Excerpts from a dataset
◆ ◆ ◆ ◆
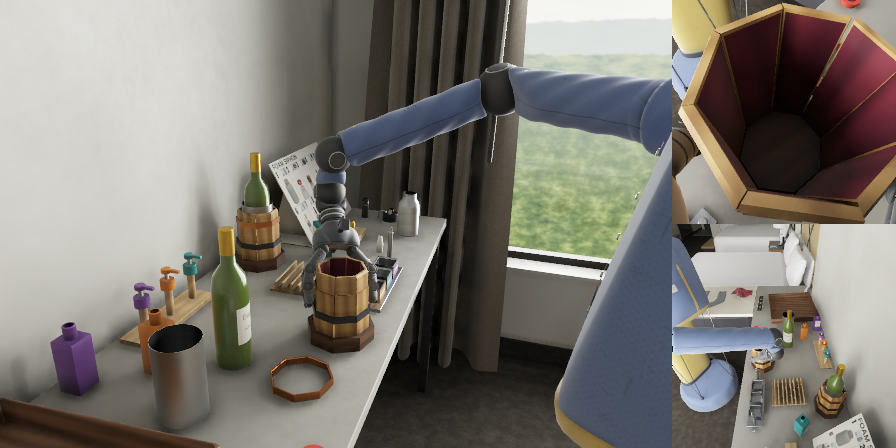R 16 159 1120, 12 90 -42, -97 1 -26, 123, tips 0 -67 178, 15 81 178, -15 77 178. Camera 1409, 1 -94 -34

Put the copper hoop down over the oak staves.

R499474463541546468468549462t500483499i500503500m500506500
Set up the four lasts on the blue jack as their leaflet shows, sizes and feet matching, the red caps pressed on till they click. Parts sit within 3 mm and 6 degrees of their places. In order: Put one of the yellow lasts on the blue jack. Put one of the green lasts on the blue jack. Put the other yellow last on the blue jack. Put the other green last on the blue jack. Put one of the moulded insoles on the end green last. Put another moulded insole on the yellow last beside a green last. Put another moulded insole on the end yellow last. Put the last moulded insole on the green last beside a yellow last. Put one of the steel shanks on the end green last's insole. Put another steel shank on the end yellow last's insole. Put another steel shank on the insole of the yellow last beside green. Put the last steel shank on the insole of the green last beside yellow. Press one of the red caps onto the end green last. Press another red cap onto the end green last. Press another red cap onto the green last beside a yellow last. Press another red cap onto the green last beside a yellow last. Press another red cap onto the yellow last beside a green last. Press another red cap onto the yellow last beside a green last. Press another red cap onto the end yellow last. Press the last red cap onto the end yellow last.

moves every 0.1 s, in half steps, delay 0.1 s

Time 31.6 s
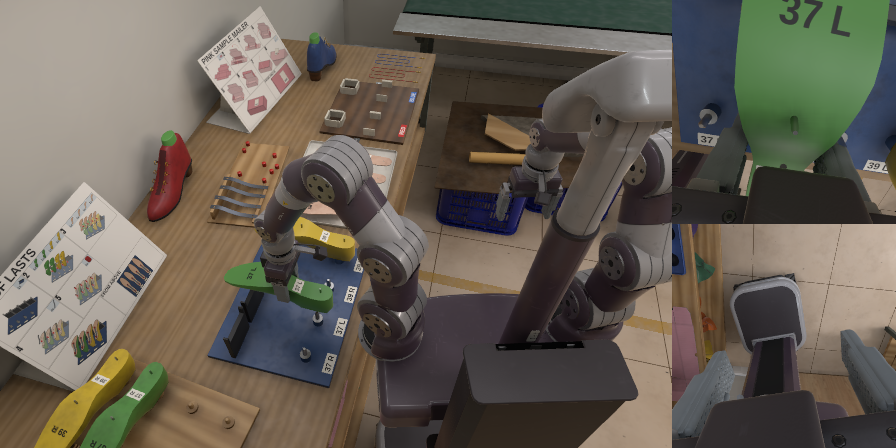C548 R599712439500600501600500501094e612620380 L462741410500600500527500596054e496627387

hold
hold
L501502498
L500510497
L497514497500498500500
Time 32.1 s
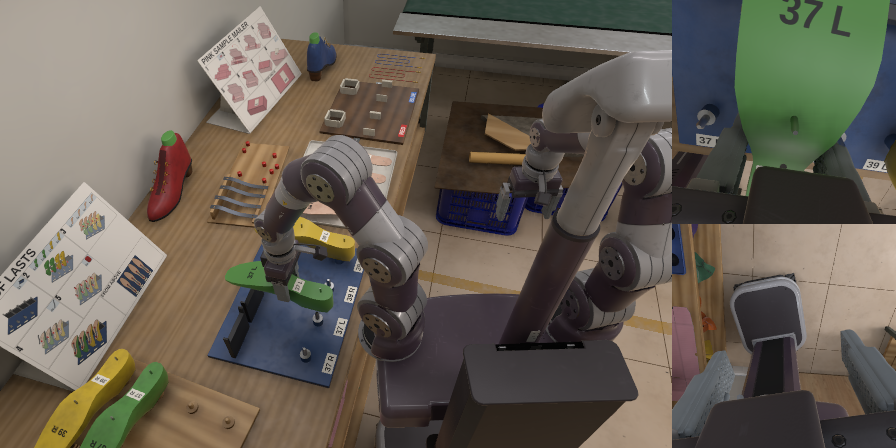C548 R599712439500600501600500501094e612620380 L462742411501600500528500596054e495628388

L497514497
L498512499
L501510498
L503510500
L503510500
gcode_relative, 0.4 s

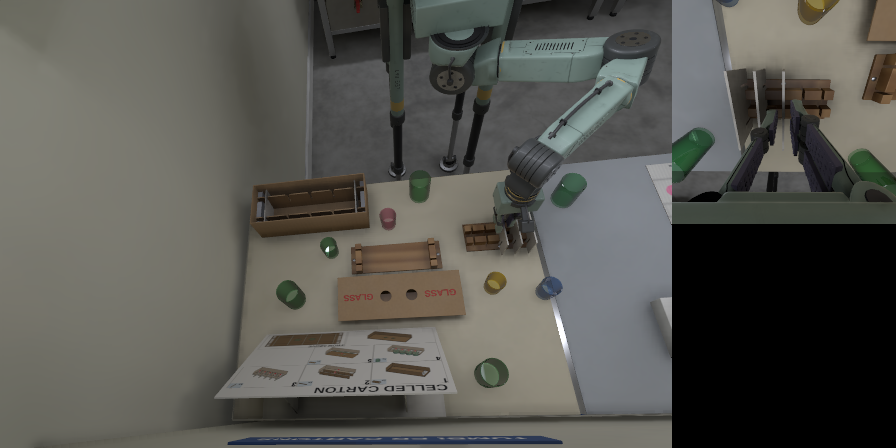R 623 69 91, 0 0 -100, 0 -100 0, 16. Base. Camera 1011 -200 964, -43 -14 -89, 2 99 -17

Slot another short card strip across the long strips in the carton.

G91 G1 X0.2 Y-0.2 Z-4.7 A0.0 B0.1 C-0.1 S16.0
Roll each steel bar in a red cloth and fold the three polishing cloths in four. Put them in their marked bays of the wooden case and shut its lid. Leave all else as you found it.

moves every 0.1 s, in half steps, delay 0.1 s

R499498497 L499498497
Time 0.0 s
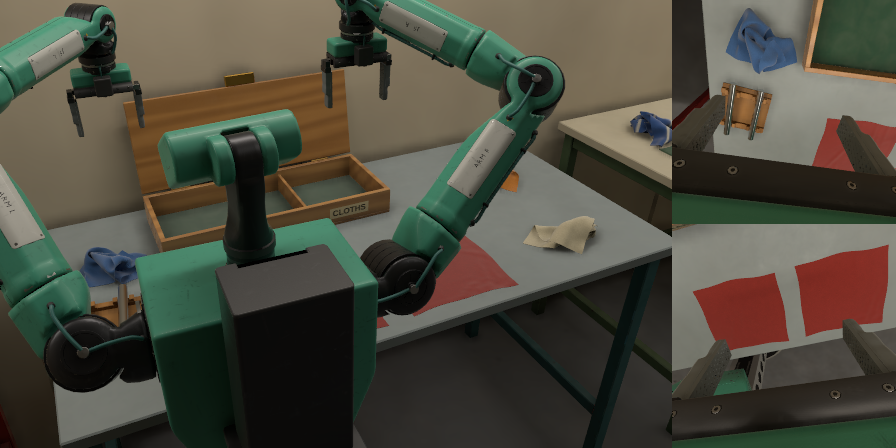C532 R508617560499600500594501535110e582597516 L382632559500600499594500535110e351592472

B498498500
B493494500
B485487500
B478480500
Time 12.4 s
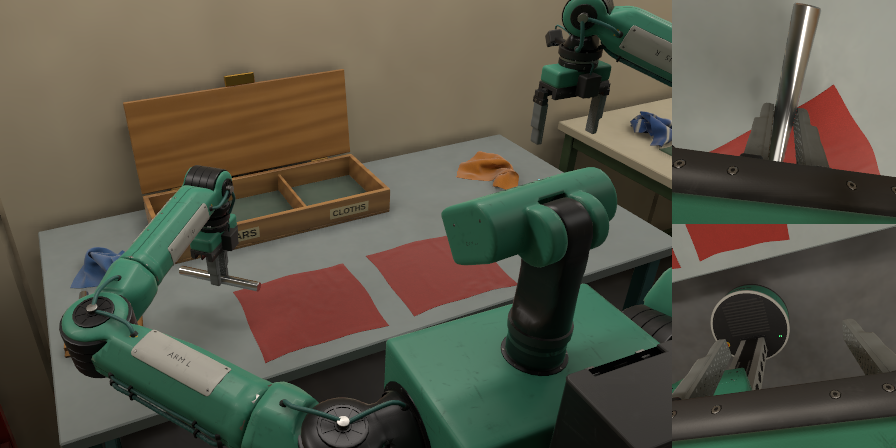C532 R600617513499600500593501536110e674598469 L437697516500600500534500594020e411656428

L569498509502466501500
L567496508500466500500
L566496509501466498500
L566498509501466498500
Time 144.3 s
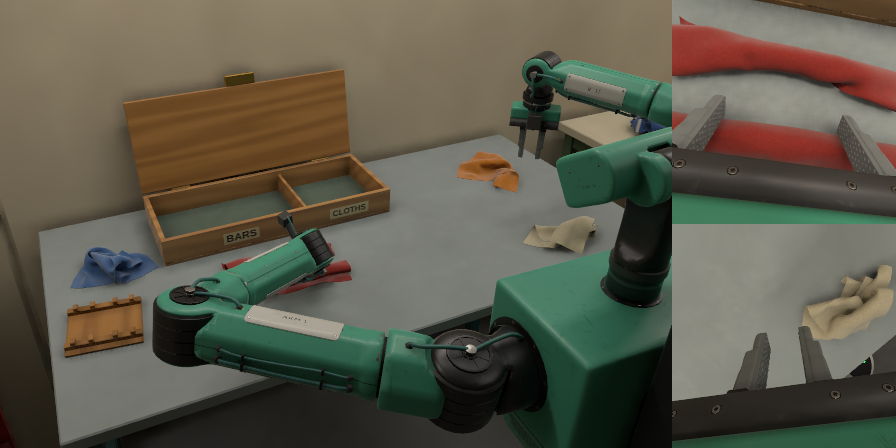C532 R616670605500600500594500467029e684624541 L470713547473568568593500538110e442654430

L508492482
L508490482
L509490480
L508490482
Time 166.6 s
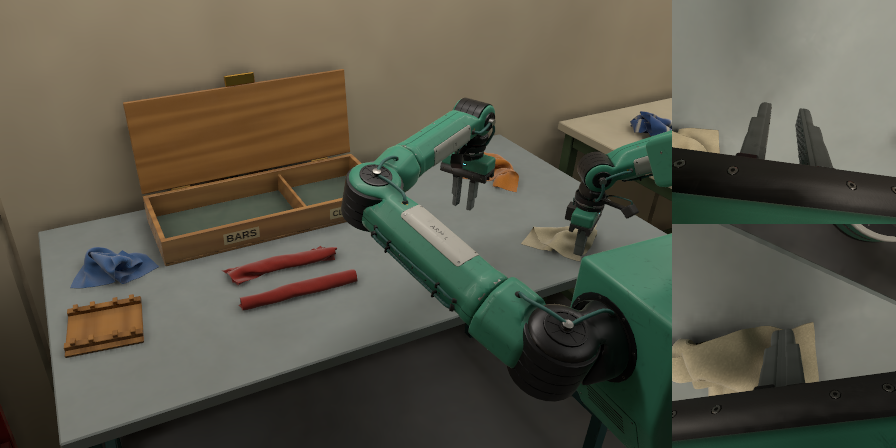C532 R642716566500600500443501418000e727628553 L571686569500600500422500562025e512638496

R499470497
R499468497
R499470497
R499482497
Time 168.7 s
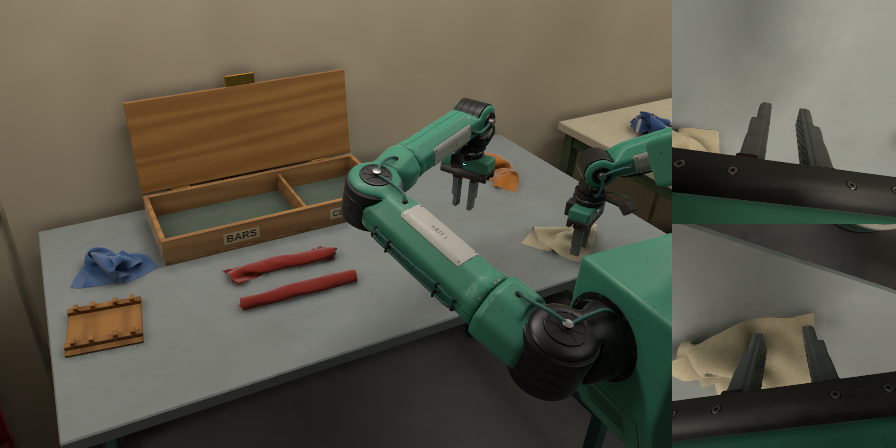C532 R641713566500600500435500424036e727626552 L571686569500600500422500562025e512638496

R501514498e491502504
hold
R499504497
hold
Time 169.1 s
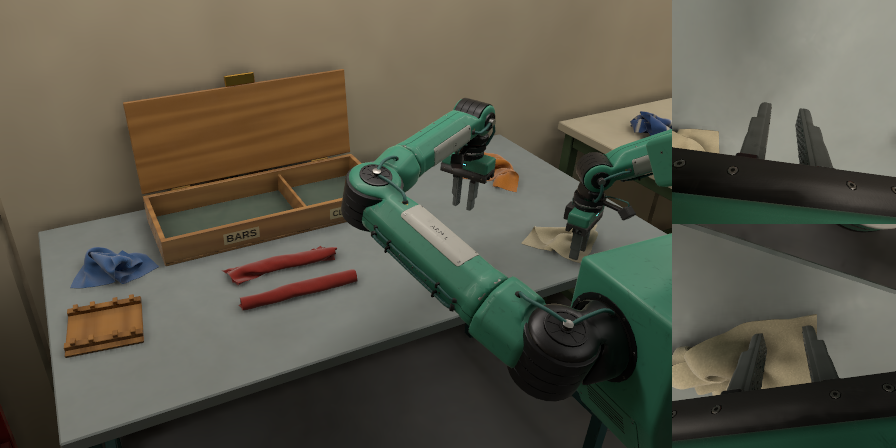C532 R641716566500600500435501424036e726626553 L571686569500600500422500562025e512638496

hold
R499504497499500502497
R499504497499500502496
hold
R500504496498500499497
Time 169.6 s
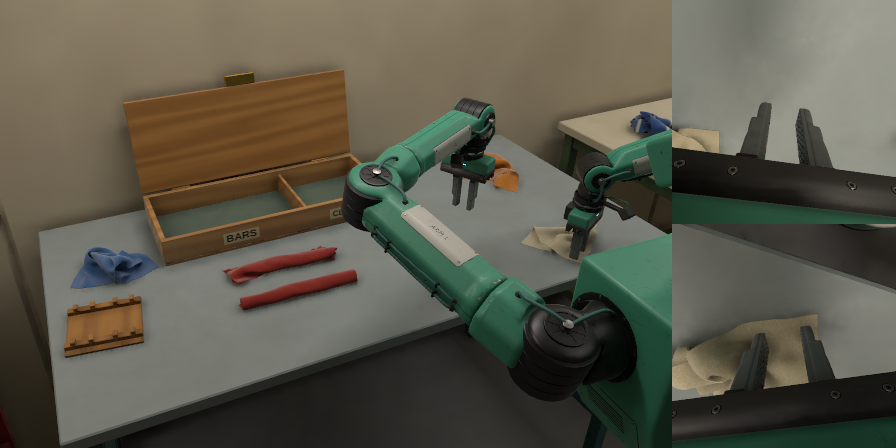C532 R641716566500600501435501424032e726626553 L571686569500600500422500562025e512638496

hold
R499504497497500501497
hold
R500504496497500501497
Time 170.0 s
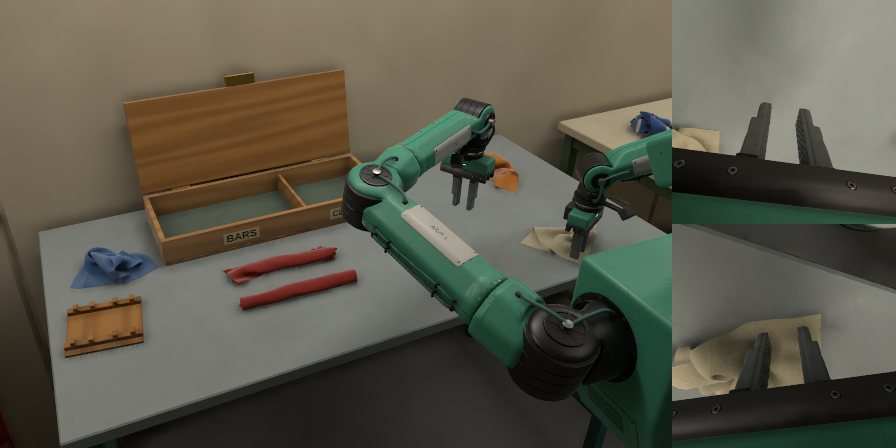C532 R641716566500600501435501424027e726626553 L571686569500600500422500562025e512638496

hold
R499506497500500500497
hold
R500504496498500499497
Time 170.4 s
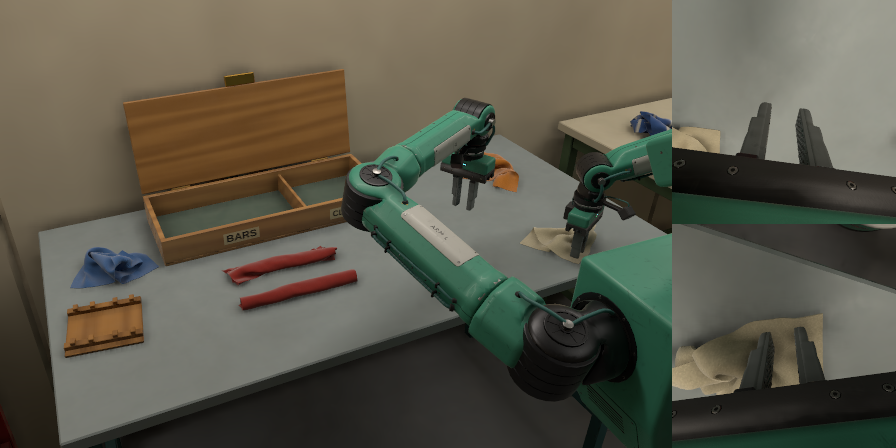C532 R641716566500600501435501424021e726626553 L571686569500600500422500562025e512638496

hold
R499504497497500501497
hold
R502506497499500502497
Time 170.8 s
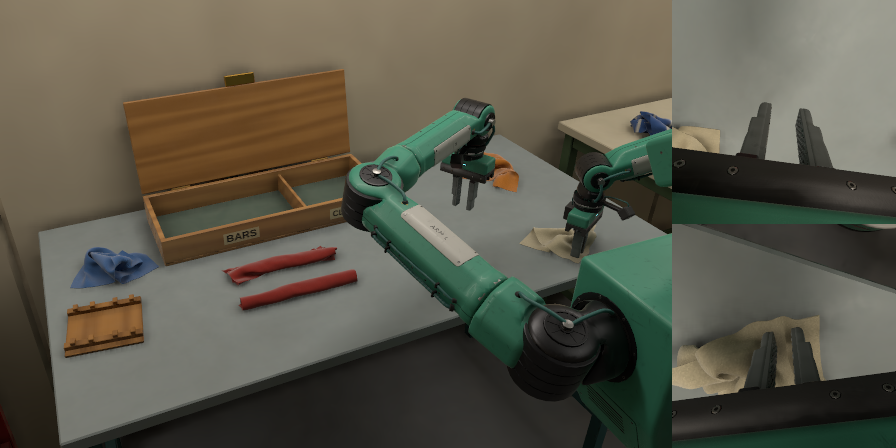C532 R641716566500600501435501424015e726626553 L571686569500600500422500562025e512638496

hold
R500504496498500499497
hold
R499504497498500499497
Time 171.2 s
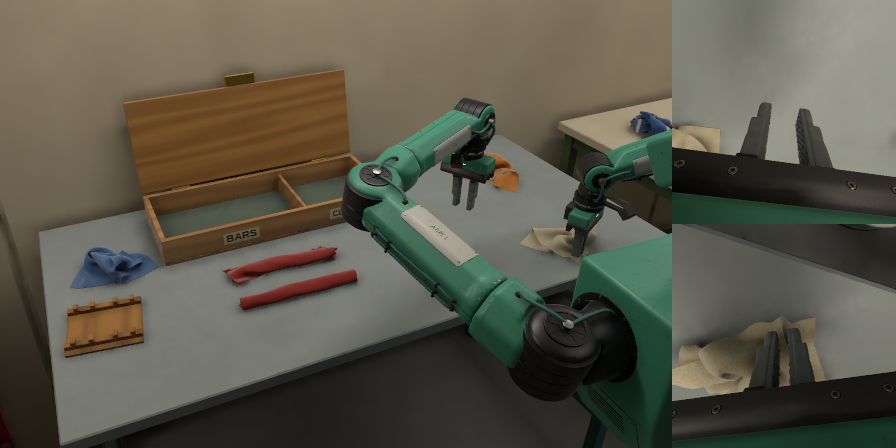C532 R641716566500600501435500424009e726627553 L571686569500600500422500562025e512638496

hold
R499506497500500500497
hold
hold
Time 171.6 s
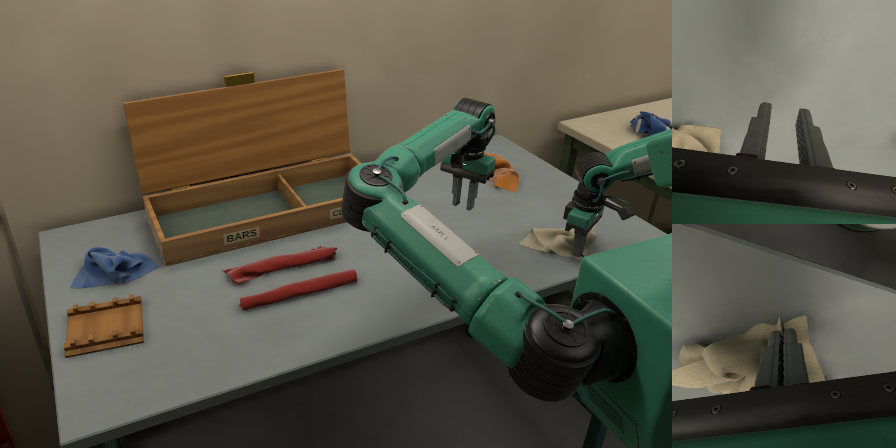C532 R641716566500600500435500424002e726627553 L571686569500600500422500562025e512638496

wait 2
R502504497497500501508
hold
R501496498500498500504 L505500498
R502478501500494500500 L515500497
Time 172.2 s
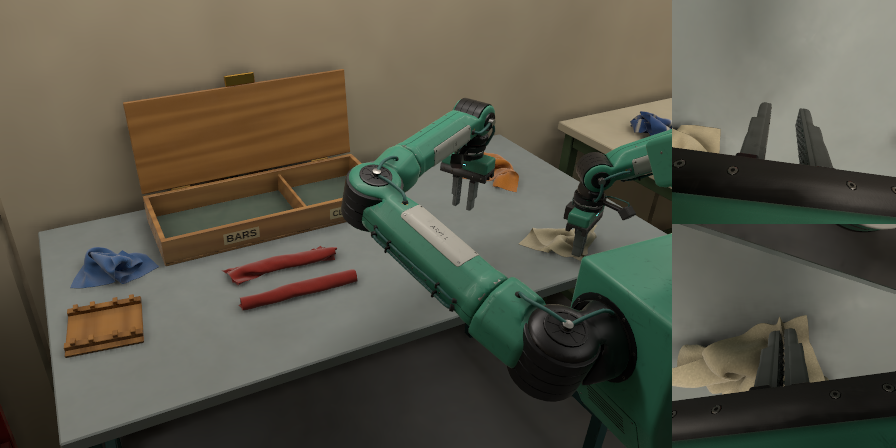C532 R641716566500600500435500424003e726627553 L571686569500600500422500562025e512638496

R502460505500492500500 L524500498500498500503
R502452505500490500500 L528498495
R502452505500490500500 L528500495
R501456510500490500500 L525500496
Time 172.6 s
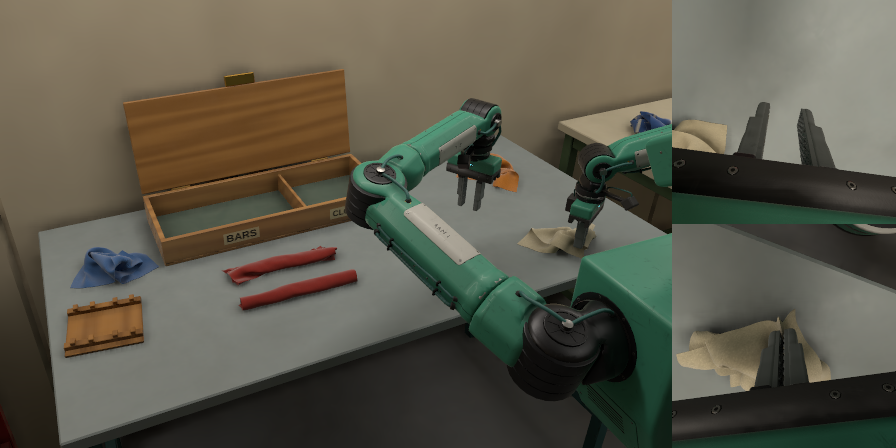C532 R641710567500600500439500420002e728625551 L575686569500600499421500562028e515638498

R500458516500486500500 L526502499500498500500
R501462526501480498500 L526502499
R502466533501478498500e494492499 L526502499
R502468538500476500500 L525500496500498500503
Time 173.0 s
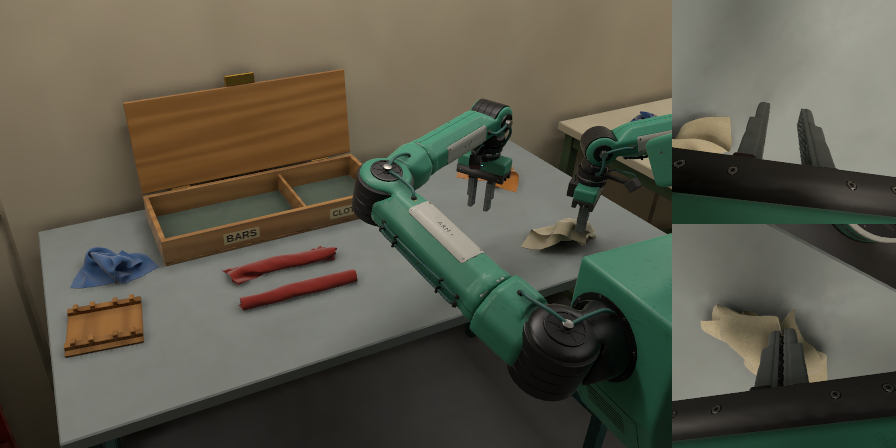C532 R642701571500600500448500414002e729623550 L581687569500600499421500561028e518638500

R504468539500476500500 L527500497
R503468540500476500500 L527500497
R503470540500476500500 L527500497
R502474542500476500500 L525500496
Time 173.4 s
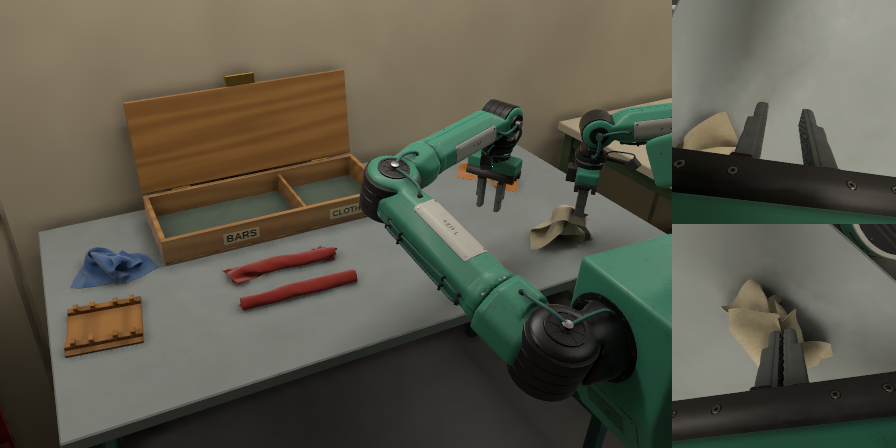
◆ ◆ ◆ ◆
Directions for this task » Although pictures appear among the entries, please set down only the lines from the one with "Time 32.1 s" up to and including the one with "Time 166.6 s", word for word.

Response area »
Time 32.1 s
C548 R599712439500600501600500501094e612620380 L462742411501600500528500596054e495628388

L497514497
L498512499
L501510498
L503510500
L503510500
gcode_relative, 0.4 s

R 623 69 91, 0 0 -100, 0 -100 0, 16. Base. Camera 1011 -200 964, -43 -14 -89, 2 99 -17

Slot another short card strip across the long strips in the carton.

G91 G1 X0.2 Y-0.2 Z-4.7 A0.0 B0.1 C-0.1 S16.0
Roll each steel bar in a red cloth and fold the three polishing cloths in four. Put them in their marked bays of the wooden case and shut its lid. Leave all else as you found it.

moves every 0.1 s, in half steps, delay 0.1 s

R499498497 L499498497
Time 0.0 s
C532 R508617560499600500594501535110e582597516 L382632559500600499594500535110e351592472

B498498500
B493494500
B485487500
B478480500
Time 12.4 s
C532 R600617513499600500593501536110e674598469 L437697516500600500534500594020e411656428

L569498509502466501500
L567496508500466500500
L566496509501466498500
L566498509501466498500
Time 144.3 s
C532 R616670605500600500594500467029e684624541 L470713547473568568593500538110e442654430

L508492482
L508490482
L509490480
L508490482
Time 166.6 s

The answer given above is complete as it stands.